University of Wisconsin-Madison May Be Illegally Assisting Obama Campaign

University of Wisconsin-Madison May Be Illegally Assisting Obama Campaign

The University of Wisconsin-Madison, in claiming President Barack Obama’s visit to the campus on Thursday is an official visit and not a campaign rally, may be violating Wisconsin state law. 

The law prohibits the use of public resources to assist candidates in campaigning. And an official university website acted as a portal to the Obama campaign webpage, where students have to give phone numbers and e-mails to the Obama campaign to attend the rally. 

The University of Wisconsin-Madison is claiming Obama’s visit on Thursday is an “official Presidential visit” because Chancellor David Ward will greet Obama in a private meeting prior to the rally.

Wisconsin State Representative Steve Nass (R-Whitewater), who is the Chairman of the Assembly Committee on Colleges and Universities, though, said “UW-Madison officials are using public resources including the university’s official website to assist in the logistics and turnout efforts for an Obama campaign rally.” 

He said he would seek all records related to the event. 

“Once again, the partisan nature of UW-Madison is on display and they just don’t care,” Nass said. 

Wisconsin University professors were already upset that students who wanted to attend Obama’s campaign rally on the campus had to provide personal information — like phone numbers and e-mail addresses — to the campaign and click an “I’m in” button on an Obama campaign website that was linked on the university’s website, which served as a portal to Obama’s campaign website. 

Ken Mayer, a political science professor at the university, wrote in a letter to administrators that while this was standard operating procedure for a campaign event, universities should not force “students to declare their support for a presidential candidate in order to attend the event.” 

“We are forcing them to become participants in the campaign and express their support for the campaign,” Mayer wrote.

Mayer, along with law professor Ann Althouse and political science professor Donald Downs, publicly criticized university officials. 

“Should we be in the business of helping a campaign farm thousands of email addresses?,” Mayer asked. “It is not a Presidential visit.

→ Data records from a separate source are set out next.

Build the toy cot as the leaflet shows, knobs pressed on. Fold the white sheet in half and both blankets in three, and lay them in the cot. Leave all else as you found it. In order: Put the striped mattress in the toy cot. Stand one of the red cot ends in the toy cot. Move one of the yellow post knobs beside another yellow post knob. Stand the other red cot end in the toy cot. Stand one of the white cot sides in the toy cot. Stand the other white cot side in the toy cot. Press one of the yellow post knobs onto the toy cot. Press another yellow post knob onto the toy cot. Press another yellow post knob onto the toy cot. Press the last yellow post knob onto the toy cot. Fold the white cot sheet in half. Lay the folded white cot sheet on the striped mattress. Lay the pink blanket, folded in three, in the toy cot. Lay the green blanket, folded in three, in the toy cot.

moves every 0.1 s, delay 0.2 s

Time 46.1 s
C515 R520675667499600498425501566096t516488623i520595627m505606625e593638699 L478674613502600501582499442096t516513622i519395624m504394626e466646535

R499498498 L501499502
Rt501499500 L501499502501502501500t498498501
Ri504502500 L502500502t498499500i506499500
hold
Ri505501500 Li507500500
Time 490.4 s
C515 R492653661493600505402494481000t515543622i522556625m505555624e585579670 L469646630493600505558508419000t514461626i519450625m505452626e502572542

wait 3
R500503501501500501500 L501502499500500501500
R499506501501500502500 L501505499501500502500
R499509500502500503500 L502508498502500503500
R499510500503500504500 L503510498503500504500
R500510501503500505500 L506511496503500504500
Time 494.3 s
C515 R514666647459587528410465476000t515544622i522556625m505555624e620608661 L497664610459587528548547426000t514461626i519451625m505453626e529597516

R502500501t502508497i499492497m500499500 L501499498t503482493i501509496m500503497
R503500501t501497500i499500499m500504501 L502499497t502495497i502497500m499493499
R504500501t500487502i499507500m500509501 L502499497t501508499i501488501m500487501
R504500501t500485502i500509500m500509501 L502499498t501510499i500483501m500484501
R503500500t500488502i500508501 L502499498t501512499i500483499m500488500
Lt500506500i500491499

It is not a Presidential speech. It is a campaign event.”

Mayer also said the location of the rally “could not be more disruptive.”

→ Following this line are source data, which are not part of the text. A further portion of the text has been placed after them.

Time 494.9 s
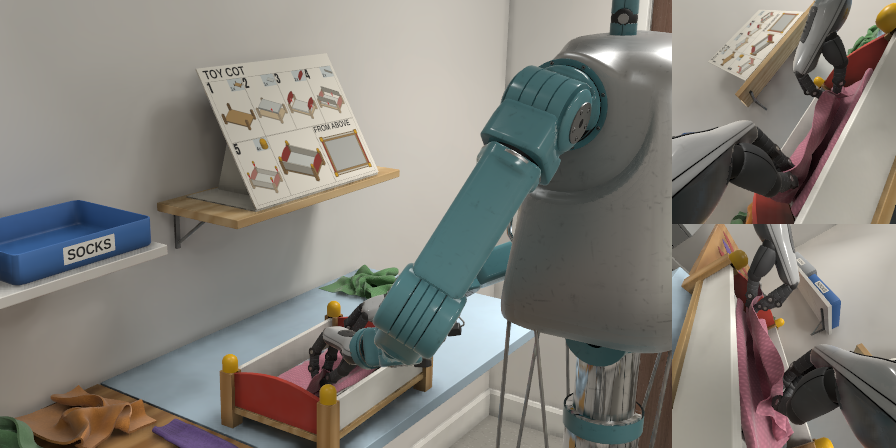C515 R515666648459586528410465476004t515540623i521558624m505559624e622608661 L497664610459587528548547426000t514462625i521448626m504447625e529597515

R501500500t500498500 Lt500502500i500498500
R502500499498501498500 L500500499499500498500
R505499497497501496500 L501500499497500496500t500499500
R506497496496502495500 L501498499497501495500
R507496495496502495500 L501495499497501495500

“It hardly seems appropriate to shut the central campus down for an entire day, closing offices and seriously disrupting our mission,” Mayer said. “I have several colleagues who had scheduled exams for Thursday.”

What angered Mayer the most was the university forced “classified staff” “to take a vacation or personal day, arrange to work at another location on campus, or work at home.”

“The UW is penalizing staff (or, at a minimum, dramatically inconveniencing them) for an even that they had no say in organizing or scheduling,” Mayer wrote. “That’s wrong.”

Vince Sweeney, the vice chancellor for university relations, told the Wisconsin State Journal that the university does not manage the Obama campaign link and the university was not “collecting that information.”

“Ultimately if it’s a problem for those wishing to attend, it’s an individual decision,” he said.

Nass, though, said “UW-Madison calling this an official Presidential visit is nothing short of dishonest and insulting to the intelligence of Wisconsin citizens.”

It appears that UW-Madison is providing both direct and indirect support to the Obama Campaign despite state law and university policies prohibiting such actions,” Nass said.